In 1995 I ordained at the Kanduboda Meditation Centre near Delgoda, about 35 km north-east of Colombo in Sri Lanka, and the following year took my higher ordination at the same centre.
Not long after higher ordination we heard the terrifying news that Coca-Cola were going to buy the land next door to the Centre for a bottling plant. Nothing could have been more out of place.
However, as the Centre was very influential they managed to contact some politicians and raise a hue and cry about the plan and, although I am hazy about the details, they eventually got it stopped.
The land the bottling factory was going to be built on was acquired by some devotees for around SLR 20m and was donated to Ven Gampaha Pemasiri, who is the foremost disciple of the founder of the Centre, Ven Kahapitiye Sumathipala Nahimi.
The site that the new Centre was on had in fact been the original site for the Centre when it was founded in 1956, which had been moved at some point to the adjacent land next door.
Ven Pemasiri had previously been in charge at the Centre, but had left in the 80s and had been in charge at the sister Lanka Vipassana Meditation Centre in Colombo 7, where we used to stay when in town.

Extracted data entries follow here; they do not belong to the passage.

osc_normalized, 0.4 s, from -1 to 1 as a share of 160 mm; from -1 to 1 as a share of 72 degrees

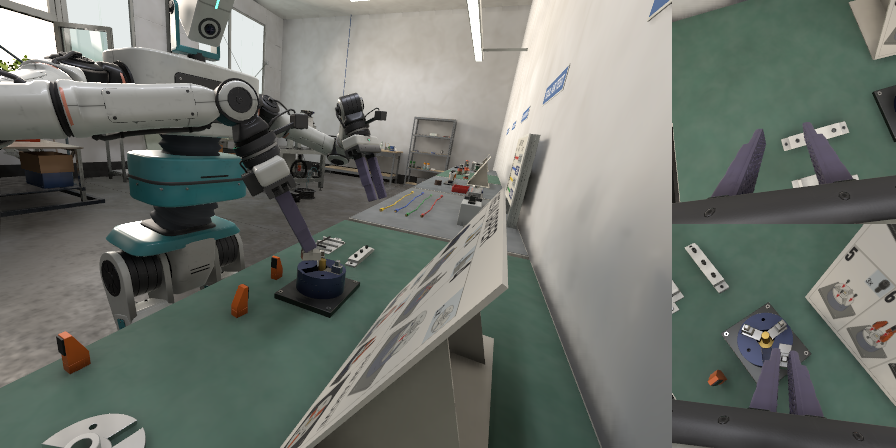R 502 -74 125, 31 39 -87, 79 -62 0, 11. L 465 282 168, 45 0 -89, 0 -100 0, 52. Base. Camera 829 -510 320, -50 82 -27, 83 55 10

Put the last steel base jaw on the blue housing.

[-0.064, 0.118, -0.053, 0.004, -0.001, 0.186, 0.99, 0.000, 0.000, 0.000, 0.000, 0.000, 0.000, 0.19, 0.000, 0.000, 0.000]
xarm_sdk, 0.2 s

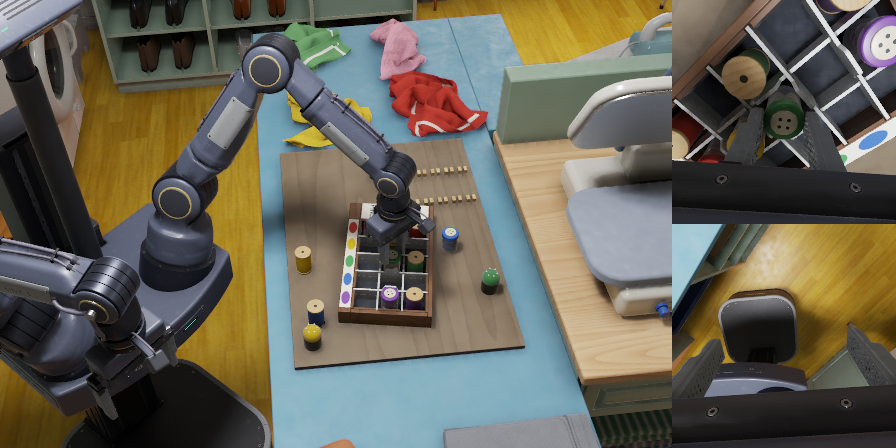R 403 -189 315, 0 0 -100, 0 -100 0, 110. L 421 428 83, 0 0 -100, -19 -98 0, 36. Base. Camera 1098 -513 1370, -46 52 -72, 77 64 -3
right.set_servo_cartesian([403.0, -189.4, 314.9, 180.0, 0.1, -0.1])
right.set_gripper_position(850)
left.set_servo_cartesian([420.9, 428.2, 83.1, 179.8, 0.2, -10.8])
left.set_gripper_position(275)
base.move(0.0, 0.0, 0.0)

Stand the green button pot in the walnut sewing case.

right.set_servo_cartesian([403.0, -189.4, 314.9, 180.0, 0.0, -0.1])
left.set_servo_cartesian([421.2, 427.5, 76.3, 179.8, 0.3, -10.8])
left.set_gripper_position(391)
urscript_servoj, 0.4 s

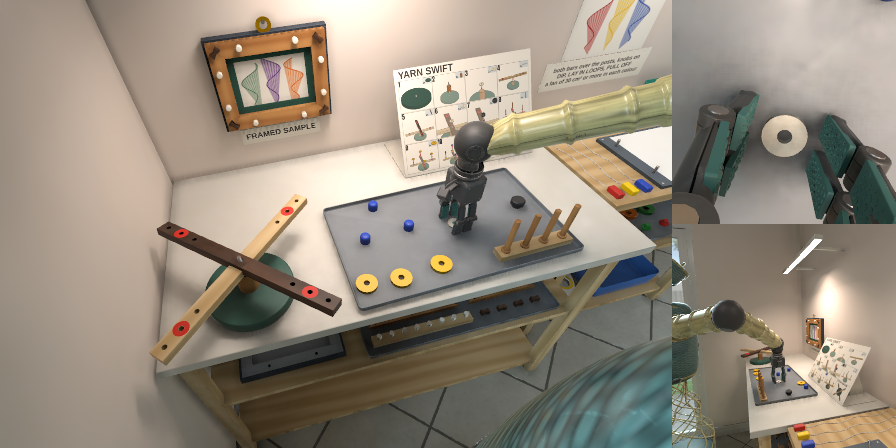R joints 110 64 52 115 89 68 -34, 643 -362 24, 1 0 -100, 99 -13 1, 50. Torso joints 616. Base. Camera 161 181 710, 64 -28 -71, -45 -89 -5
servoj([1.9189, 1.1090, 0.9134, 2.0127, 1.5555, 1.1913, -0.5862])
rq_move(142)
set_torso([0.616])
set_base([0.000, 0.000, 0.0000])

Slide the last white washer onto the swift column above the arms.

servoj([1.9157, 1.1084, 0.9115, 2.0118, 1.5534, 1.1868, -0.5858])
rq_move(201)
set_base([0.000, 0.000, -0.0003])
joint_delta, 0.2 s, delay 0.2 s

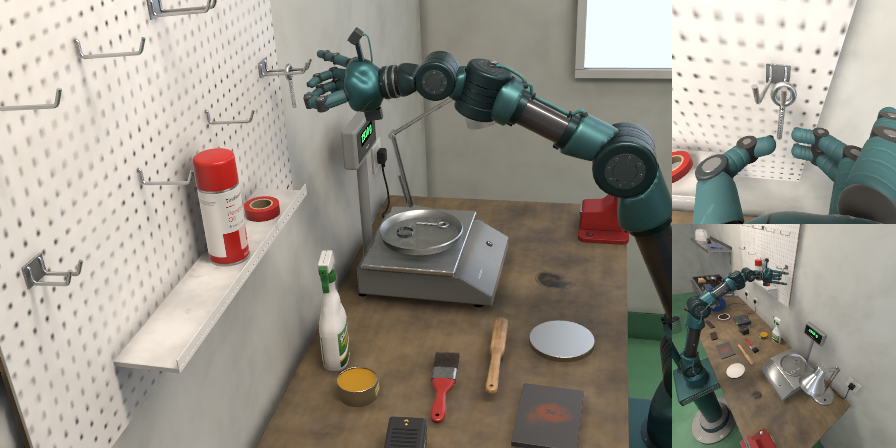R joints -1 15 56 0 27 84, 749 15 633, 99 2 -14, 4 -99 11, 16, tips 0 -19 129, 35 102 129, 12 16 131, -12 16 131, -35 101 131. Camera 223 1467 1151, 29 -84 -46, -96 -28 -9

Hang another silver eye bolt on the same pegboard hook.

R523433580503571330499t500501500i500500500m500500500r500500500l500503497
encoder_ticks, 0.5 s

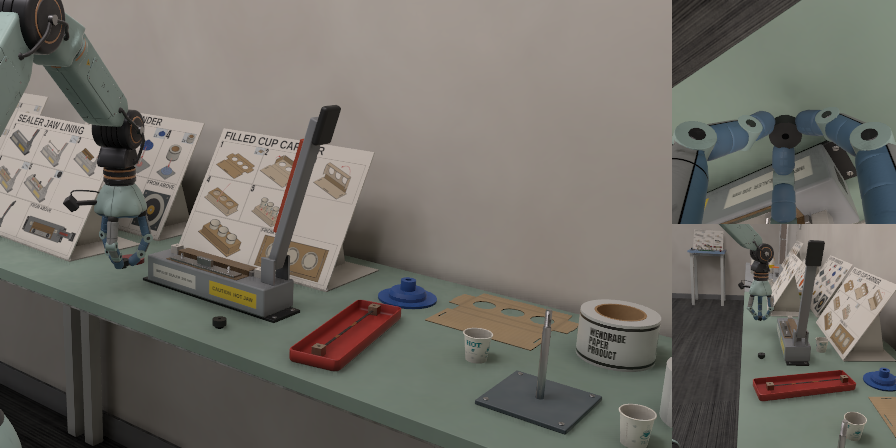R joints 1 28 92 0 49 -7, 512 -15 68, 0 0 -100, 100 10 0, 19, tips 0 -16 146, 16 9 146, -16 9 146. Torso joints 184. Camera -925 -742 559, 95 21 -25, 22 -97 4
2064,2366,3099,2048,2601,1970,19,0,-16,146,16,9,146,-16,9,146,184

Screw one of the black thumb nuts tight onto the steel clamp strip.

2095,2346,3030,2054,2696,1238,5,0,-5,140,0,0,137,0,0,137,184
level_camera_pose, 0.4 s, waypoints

I am unsure when Ven Pemasiri moved in to the new land and started construction, but it must have been around 2003, when I visited the new Centre and was shown around and told the development plans.

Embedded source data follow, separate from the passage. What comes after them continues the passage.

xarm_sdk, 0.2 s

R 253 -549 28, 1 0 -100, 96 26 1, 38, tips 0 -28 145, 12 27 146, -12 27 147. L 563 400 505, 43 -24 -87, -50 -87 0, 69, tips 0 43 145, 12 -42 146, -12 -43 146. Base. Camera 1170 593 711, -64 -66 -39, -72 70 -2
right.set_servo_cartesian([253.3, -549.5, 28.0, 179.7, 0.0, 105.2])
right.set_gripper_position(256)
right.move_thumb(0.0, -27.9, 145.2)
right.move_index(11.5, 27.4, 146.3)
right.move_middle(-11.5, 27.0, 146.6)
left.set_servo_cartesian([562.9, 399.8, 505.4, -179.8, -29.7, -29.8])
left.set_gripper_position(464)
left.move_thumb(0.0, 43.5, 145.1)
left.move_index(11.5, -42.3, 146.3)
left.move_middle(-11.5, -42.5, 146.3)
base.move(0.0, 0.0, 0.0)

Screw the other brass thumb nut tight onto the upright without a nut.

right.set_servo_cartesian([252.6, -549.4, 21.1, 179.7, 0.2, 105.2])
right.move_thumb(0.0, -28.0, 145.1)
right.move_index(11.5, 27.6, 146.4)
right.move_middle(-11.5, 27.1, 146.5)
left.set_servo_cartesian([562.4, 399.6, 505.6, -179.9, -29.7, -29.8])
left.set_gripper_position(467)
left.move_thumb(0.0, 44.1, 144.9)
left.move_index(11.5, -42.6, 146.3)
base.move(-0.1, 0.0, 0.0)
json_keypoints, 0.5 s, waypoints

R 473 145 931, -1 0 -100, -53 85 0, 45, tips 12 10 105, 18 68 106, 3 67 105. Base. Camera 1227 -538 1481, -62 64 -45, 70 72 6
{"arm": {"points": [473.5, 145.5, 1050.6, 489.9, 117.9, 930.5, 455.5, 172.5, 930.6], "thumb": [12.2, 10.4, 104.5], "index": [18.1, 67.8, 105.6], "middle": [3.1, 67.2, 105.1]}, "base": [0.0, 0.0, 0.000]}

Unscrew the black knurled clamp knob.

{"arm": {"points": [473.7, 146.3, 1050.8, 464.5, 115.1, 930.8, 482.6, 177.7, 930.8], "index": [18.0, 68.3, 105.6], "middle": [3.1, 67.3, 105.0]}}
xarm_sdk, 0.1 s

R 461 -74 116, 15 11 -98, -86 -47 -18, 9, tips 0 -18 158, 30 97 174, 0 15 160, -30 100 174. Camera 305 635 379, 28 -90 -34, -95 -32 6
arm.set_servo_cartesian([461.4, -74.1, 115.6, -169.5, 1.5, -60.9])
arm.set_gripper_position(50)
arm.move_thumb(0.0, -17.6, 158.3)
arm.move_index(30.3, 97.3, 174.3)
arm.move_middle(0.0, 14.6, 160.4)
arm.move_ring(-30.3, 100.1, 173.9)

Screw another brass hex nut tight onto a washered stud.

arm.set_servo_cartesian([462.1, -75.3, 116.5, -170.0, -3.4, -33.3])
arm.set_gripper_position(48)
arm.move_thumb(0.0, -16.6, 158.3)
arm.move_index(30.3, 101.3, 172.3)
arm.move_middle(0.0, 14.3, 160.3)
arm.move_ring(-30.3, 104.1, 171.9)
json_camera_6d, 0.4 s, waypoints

For various reasons that was the last I saw of it until I returned there on a short trip to Sri Lanka in May this year, when I was fortunate enough to stay there for just under a month.
Needless to stay the Centre has undergone a huge transformation since I was last there and now has over 50 kutis (cottages) and dormitories, and the flora has also evolved from a more or less barren coconut estate into a mixed woodland area, with many trees and bushes.

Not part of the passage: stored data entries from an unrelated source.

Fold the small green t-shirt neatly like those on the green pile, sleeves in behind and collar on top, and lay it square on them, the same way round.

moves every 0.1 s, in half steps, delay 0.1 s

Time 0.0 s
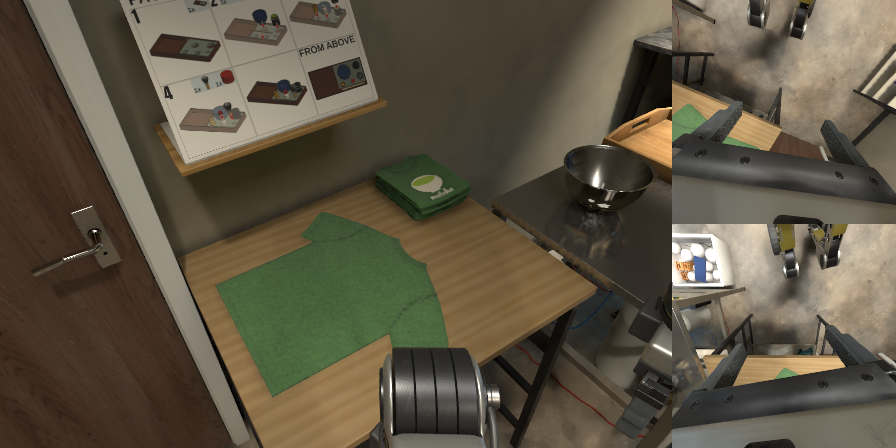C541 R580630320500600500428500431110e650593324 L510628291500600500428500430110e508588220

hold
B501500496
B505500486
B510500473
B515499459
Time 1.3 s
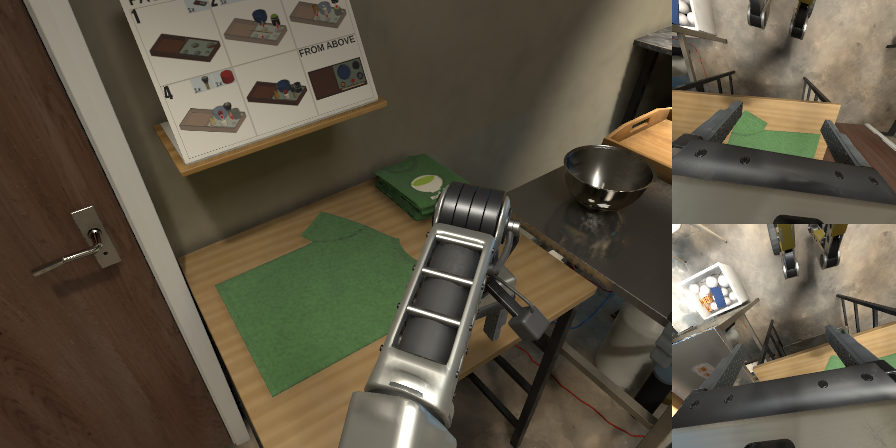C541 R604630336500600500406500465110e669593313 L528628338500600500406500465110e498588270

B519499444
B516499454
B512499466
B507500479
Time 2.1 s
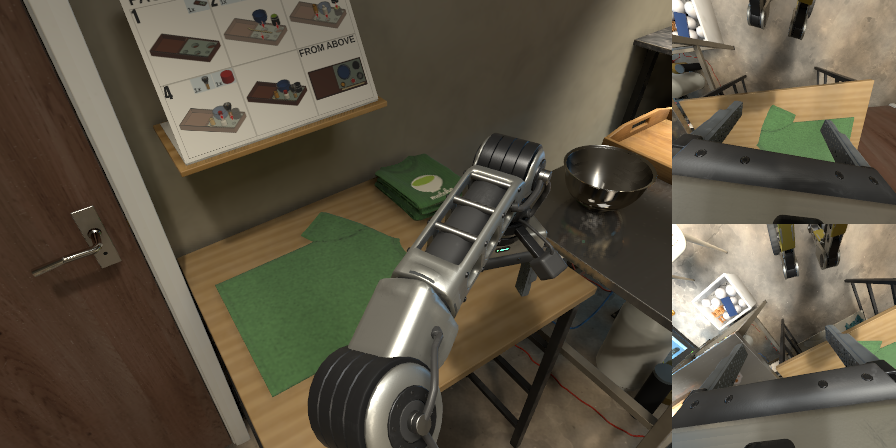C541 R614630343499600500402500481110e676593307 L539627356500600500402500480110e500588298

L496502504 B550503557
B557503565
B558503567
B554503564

Other developments included the building of a new Chetiya to hold Buddha relics, which was sponsored by the biscuit firm Maliban and designed and built in accordance with Ven Pemasiri’s ideas, and a number of halls for chanting and meditation.
I was fortunate enough to be there during the Poson Full Moon day, and it was well decorated for the occasion, with beautiful floral arrangements around the Bodhi Tree and Poson Lanterns at night.
Although I wasn’t able to photograph this, it should be mentioned that some of the most interesting Dhamma talks I have heard were being given daily at the centre by Ven Pemasiri, whose knowledge of both theory and practice is outstanding.